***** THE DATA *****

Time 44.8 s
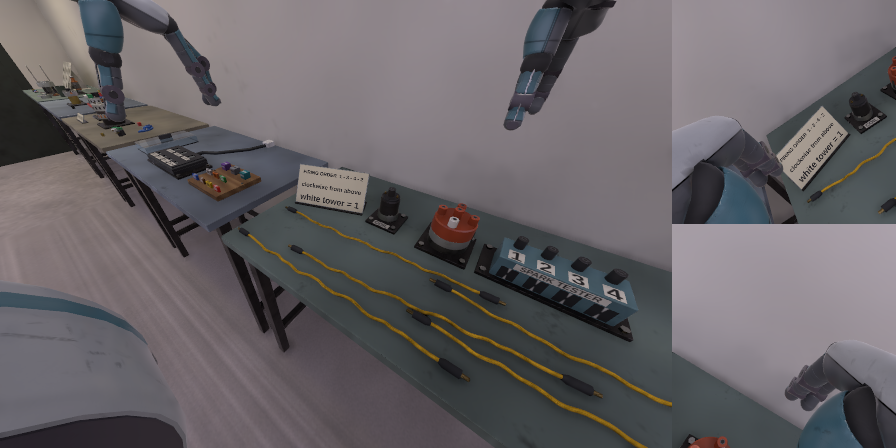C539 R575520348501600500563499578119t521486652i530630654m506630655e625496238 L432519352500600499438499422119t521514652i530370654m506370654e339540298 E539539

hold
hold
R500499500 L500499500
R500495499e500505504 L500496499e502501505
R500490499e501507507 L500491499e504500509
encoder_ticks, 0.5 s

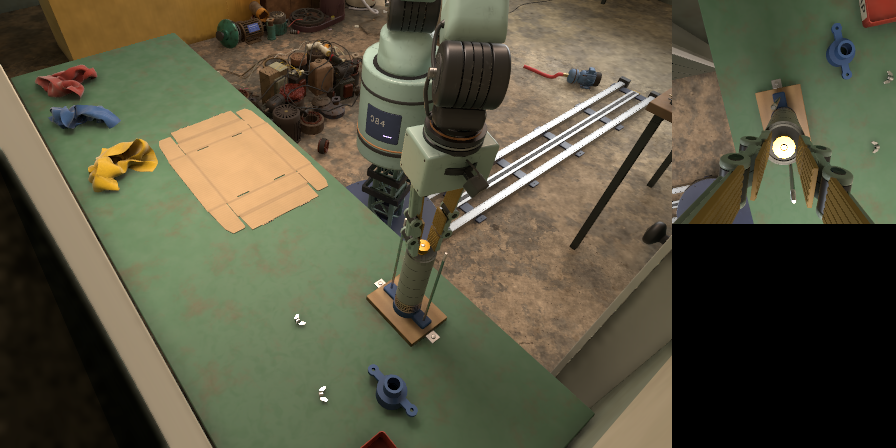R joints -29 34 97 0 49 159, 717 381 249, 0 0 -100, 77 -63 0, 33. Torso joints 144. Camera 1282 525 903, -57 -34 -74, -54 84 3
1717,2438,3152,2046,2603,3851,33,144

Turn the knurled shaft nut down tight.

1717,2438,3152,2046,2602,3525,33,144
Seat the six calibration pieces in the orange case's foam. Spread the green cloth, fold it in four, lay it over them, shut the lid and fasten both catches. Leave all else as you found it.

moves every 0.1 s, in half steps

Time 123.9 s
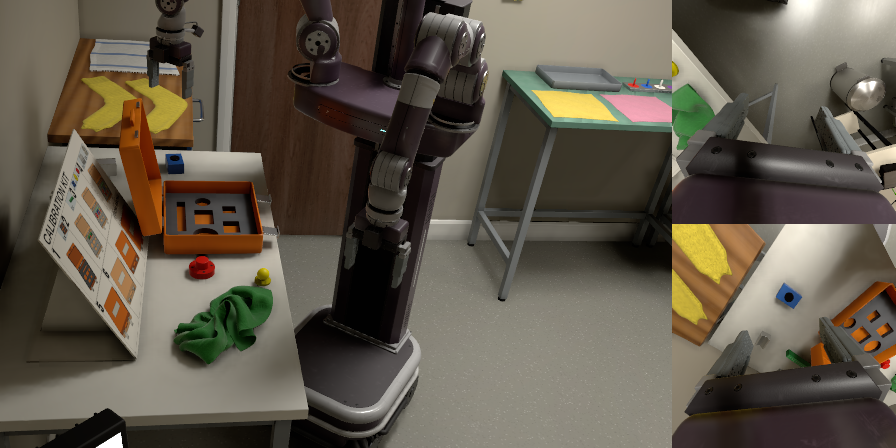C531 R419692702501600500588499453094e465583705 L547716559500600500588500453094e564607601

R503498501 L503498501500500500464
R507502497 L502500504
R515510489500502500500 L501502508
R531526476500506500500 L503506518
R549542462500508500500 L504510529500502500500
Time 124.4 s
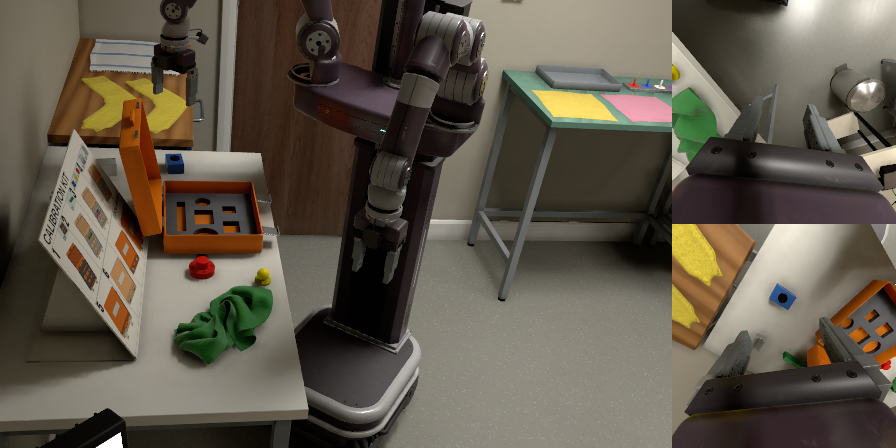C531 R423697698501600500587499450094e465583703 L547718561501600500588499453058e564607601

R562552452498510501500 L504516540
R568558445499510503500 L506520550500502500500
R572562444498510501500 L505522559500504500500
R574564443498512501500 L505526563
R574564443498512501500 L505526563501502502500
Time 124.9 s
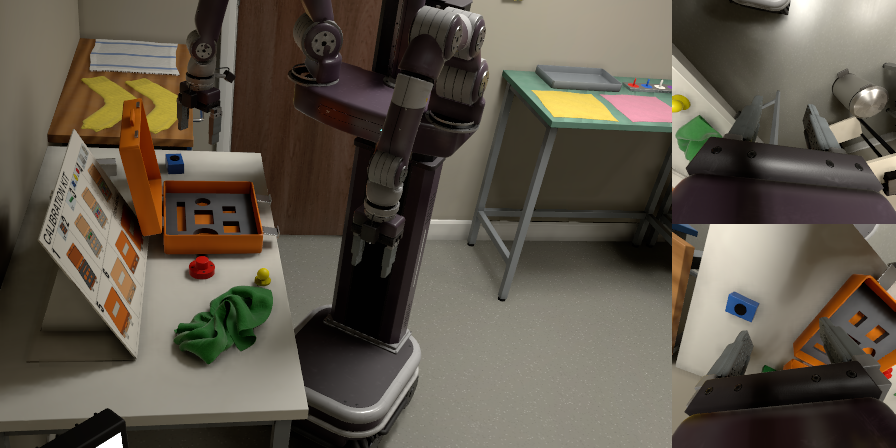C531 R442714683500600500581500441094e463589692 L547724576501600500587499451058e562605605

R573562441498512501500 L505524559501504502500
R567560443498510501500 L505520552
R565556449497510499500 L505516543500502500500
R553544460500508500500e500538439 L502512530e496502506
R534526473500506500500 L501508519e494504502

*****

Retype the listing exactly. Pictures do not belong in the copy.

Time 44.8 s
C539 R575520348501600500563499578119t521486652i530630654m506630655e625496238 L432519352500600499438499422119t521514652i530370654m506370654e339540298 E539539

hold
hold
R500499500 L500499500
R500495499e500505504 L500496499e502501505
R500490499e501507507 L500491499e504500509
encoder_ticks, 0.5 s

R joints -29 34 97 0 49 159, 717 381 249, 0 0 -100, 77 -63 0, 33. Torso joints 144. Camera 1282 525 903, -57 -34 -74, -54 84 3
1717,2438,3152,2046,2603,3851,33,144

Turn the knurled shaft nut down tight.

1717,2438,3152,2046,2602,3525,33,144
Seat the six calibration pieces in the orange case's foam. Spread the green cloth, fold it in four, lay it over them, shut the lid and fasten both catches. Leave all else as you found it.

moves every 0.1 s, in half steps

Time 123.9 s
C531 R419692702501600500588499453094e465583705 L547716559500600500588500453094e564607601

R503498501 L503498501500500500464
R507502497 L502500504
R515510489500502500500 L501502508
R531526476500506500500 L503506518
R549542462500508500500 L504510529500502500500
Time 124.4 s
C531 R423697698501600500587499450094e465583703 L547718561501600500588499453058e564607601

R562552452498510501500 L504516540
R568558445499510503500 L506520550500502500500
R572562444498510501500 L505522559500504500500
R574564443498512501500 L505526563
R574564443498512501500 L505526563501502502500
Time 124.9 s
C531 R442714683500600500581500441094e463589692 L547724576501600500587499451058e562605605

R573562441498512501500 L505524559501504502500
R567560443498510501500 L505520552
R565556449497510499500 L505516543500502500500
R553544460500508500500e500538439 L502512530e496502506
R534526473500506500500 L501508519e494504502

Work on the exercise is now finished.